In lieu of my regular Brexit Impact Tracker, below (with permission) is a version of an article that was recently published in the Byline Times Supplement under the title “The Conservative Party's Patronising Play for the Votes of 'Real' Working Class People.”

This is a rather personal post, which seems fitting given that my dear mother passed away this week. Here is to her and all other working-class people who are full of love, decency, and respect for other human beings - wherever they are from - however hard and unfair their own life is!

I’m not entirely sure at this stage when I will post my next regular blog. Just in case though: thanks to all my readers for following this blog over the past year!

Who’s out of touch? The real ‘real people’ and working-class plurality

Being ‘out of touch’ has become a universal insult in British politics in recent years. Out of touch, that is, with the ‘real people’ in our country, which apparently would mean working class people from outside the large urban centres and university towns and active in manual, blue-collar rather than white-collar jobs. The latest public spat about being ‘out of touch’ was sparked off by Prime Minister Sunak being filmed using a hammer sideways. This prompted the Labour Party to post a video excerpt with the caption ‘not the son of a toolmaker’ in reference to Keir Starmer – omitting, however, that the clip also made it clear that the PM had been instructed to use the hammer that way.

The episode reminds one of Monty Python’s ‘Four Yorkshiremen’ sketch where four evidently wealthy men are outdoing one another telling stories of just how deprived their origins were. It would seem that in British politics, only those who had to drink a cup of ‘sulphuric acid’ – instead of tea – for breakfast and ‘work twenty-nine hours a day’ (Eric Idle’s words) can truly claim to speak for the ‘real people.’ Everyone else is ‘out of touch.’

That is where Lee Anderson comes in for the Conservative Party. Its Deputy Chairman lays claim to be true salt of the earth working class; having a coal miner as a dad and having worked in a coal mine for ten years himself. That background seemingly confers upon him a ‘connectedness’ with the spirit of British people that almost magically transforms his every opinion into what the ‘real people’ in this country actually think and want – most recently that the British government should break the law to deport people to Rwanda despite a Supreme Court judgement ruling that plan unlawful.

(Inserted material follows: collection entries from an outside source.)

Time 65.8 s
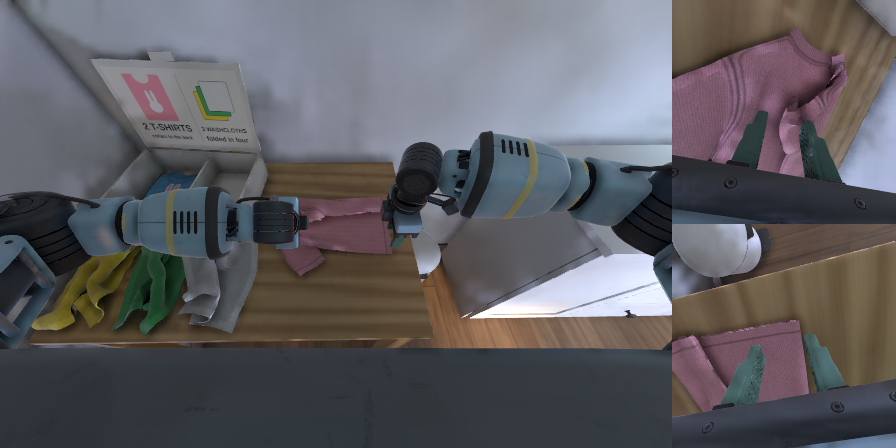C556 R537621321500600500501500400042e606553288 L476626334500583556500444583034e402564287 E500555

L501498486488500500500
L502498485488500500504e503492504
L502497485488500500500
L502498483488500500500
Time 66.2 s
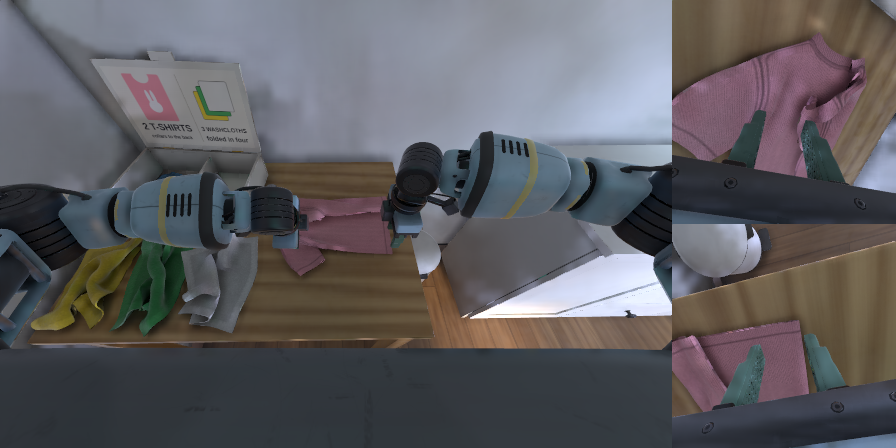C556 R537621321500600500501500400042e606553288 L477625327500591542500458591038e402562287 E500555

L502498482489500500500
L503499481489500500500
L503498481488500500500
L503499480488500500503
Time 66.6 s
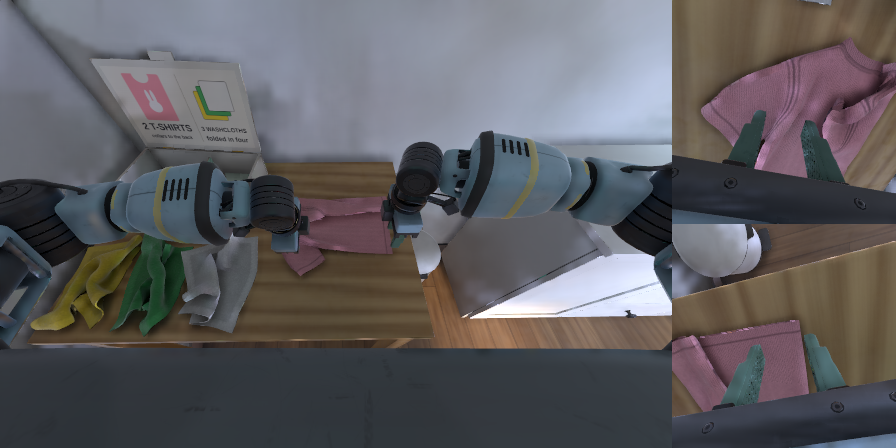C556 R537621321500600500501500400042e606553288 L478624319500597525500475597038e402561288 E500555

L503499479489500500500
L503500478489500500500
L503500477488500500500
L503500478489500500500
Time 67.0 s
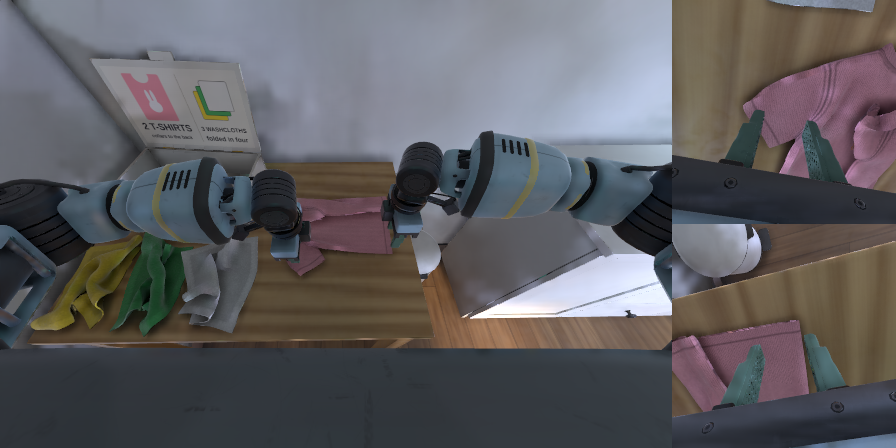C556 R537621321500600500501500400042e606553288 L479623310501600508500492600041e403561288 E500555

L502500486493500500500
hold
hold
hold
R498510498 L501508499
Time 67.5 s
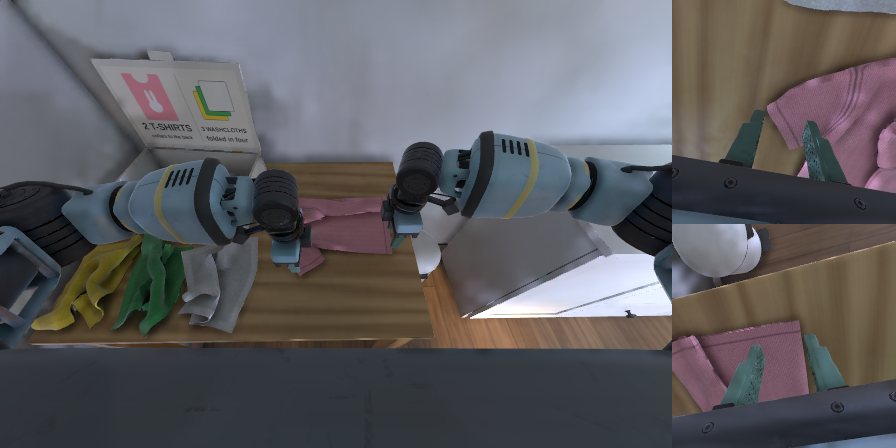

The paradox with Anderson being portrayed as the unchallengeable spokesperson of the working class is that his views say a lot more about what politicians who ‘are out of touch’ think working-class people are like, rather than what they really are like. As such, using Lee Anderson as the representative of the ‘real Britain’ and spokesperson of the working class is the ultimate Tory insult of working-class people.

Having grown up in a working-class family – my father a factory worker, my mother a housewife – most of my relatives, our family friends, and acquaintances are working-class people. Some of these people are like Anderson. But most are not. Amongst our factory worker friends were people who spend their valuable spare time caring for refugee families, for people with addictions, or launching environmental associations. Most of them care deeply about social issues and hold very humane and tolerant opinions. Not radical but rather conservative ones – especially by 21st century standards –, but humane and tolerant, nevertheless.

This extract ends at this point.